21 de dezembro de 2017

para escapar do assombro
dar rumo às memórias
motor do segredo
que se desdobra em voz
nada semelhante a uma caixa postal:
ante a impossibilidade de coexistir
uma preparação

da vida imaginada em brasília
apelando a nenhuma garantia
impossível diferenciar
solidão acompanhada e abandono
existe alguma resistência
em desobedecer ao silêncio
(meu irmão disse que tenho que me comportar)

da vida que sobra (onde?)
resta alguma tentativa:
conjugar resignação e revolta
encontrar no livro dos espíritos um panfleto
ver na televisão uma propaganda da nova honda
ir ao casa park uma ironia
premoldados brasil: desde 1983 ajudando nossos clientes a realizarem seus sonhos

não ia cortando giro ou chamando no grau
não fechava nem costurava
não ia pelo corredor
muito prudente com a direção
motivo de orgulho e medo
desejo de máquina não encaminhado
(estou com saudades do seu irmão)

manhã tarde oficina
noite supletivo
vida contrária à vida
fim de semana lavar estudar esperar fumar um
sumir para taguatinga atrás das piriguetes
sempre em trânsito (fugindo?) e cansado
a bença da minha mãe pairava

cuidado juízo
o corpo é a lataria
deus e os anjos da guarda te guardem

o meu pai calmo como um pai
entre esculturas de latas de cerveja
os cabelos lisos cheirando à fumaça
vestindo roupas que não são dele
cigarro aceso na vela de sete dias
chorando quieto ao lado do capacete
(seu irmão disse que ia voltar)

o ronco da moto enchendo a entrada do prédio
o kiko latindo agitadíssimo
quando você vai chegar mais cedo?
eu descendo as escadas
quando você vai me levar na garupa?
eu subindo as escadas
quando você vai embora?

brincadeira fundamental:
recebê-los em casa com uma cena de velório
mamãe muito preocupada
horror diante da necessidade de se salvar e salvar
coroas de flores imaginadas no meu quarto
os travesseiros que pus debaixo do cobertor fingindo ser eu
(meu irmão disse que mais pareciam um caixão)

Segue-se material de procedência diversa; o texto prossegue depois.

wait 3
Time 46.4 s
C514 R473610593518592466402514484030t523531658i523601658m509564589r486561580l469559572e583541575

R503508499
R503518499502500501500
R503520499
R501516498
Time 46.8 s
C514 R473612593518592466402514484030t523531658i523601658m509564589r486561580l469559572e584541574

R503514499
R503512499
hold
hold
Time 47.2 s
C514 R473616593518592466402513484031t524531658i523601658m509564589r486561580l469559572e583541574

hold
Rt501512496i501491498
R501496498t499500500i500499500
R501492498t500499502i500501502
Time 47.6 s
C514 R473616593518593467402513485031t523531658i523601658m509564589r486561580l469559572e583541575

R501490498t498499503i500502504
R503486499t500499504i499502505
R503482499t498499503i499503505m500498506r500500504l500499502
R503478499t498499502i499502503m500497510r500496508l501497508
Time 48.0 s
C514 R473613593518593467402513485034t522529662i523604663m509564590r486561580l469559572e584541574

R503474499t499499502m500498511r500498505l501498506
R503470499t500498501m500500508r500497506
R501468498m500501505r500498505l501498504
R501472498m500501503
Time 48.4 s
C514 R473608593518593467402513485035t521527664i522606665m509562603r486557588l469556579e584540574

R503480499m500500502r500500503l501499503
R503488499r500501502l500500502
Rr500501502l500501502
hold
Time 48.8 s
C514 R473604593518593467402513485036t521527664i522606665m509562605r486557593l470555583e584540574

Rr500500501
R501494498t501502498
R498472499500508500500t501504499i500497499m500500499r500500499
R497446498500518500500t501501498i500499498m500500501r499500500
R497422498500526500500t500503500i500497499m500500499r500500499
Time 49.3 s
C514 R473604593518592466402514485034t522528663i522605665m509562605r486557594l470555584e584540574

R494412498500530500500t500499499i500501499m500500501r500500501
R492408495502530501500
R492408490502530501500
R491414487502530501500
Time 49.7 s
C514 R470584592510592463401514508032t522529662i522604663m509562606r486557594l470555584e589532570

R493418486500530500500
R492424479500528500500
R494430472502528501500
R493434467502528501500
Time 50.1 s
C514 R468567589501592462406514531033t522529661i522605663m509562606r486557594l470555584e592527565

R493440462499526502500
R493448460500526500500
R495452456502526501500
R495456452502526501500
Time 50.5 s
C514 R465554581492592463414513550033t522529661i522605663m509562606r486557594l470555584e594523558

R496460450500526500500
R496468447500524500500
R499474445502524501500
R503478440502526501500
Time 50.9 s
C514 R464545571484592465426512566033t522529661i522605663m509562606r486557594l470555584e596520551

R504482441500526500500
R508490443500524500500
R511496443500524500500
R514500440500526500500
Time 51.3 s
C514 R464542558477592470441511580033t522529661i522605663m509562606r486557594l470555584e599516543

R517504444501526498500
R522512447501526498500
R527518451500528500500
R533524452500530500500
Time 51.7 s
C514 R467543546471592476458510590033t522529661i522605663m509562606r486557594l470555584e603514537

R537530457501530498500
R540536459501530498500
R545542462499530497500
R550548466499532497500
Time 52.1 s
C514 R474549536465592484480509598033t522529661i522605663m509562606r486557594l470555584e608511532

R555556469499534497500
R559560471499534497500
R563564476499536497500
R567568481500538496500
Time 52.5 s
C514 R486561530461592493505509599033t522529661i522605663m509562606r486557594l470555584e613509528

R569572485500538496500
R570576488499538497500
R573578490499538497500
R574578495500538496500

dezesseis de dezembro de dois mil e três
por volta das quinze horas sgcv em direção à epia sul
abre-se lentamente uma fenda na realidade
toma forma um acontecimento
menos próximo da gravidade
mais entregue ao curso do outro
um carro à vista e uma moto invisível

no instante suspenso do voo
alçado por um cálculo do acaso
entre a curva e o encontro
antes de pousar brusco e se juntar às pedras
aos 20 anos e eterno
uma aprendizagem: um acidente
um acidente é uma certeza
(                                                                    )

cuidado juízo
o corpo é a lataria
deus e os anjos da guarda te guardem

9 de dezembro de 2017

depois de muito vivido, a proximidade com a morte. natural e esperada, luto antecipado de si mesma. a experiência com o próprio corpo é nojo e lembrança de juventude. a pouca autonomia para os dias, atravessados com angústia, tédio, tristeza. o horror de saber que todos aqueles a quem amou e ama estão distantes ou ocupados com suas vidas. os pais já morreram há muitos anos. impossível restituir o valor da vida e se mover invisível prezando por alguma hipótese de futuro. não há futuro. há pequenas paranóias e insatisfações acentuadas, na tentativa de um cotidiano. as preocupações com os outros são um engano para si, gestos inúteis entre carinho e carência. o desinteresse nas coisas do mundo, como se o tempo possível de sentir prazer e se maravilhar já tivesse se esgotado. as confusões com os remédios, com a programação da televisão, com os folhetos de supermercado. a saúde demandando cuidados sem fim diante do único fim iminente, mas não para já. os sentimentos consumidos pela memória, que se falseia em excesso de realidade e histórias mal contadas. a ruína e o vigor simulados para os familiares na busca de trazê-los perto ou mantê-los longe.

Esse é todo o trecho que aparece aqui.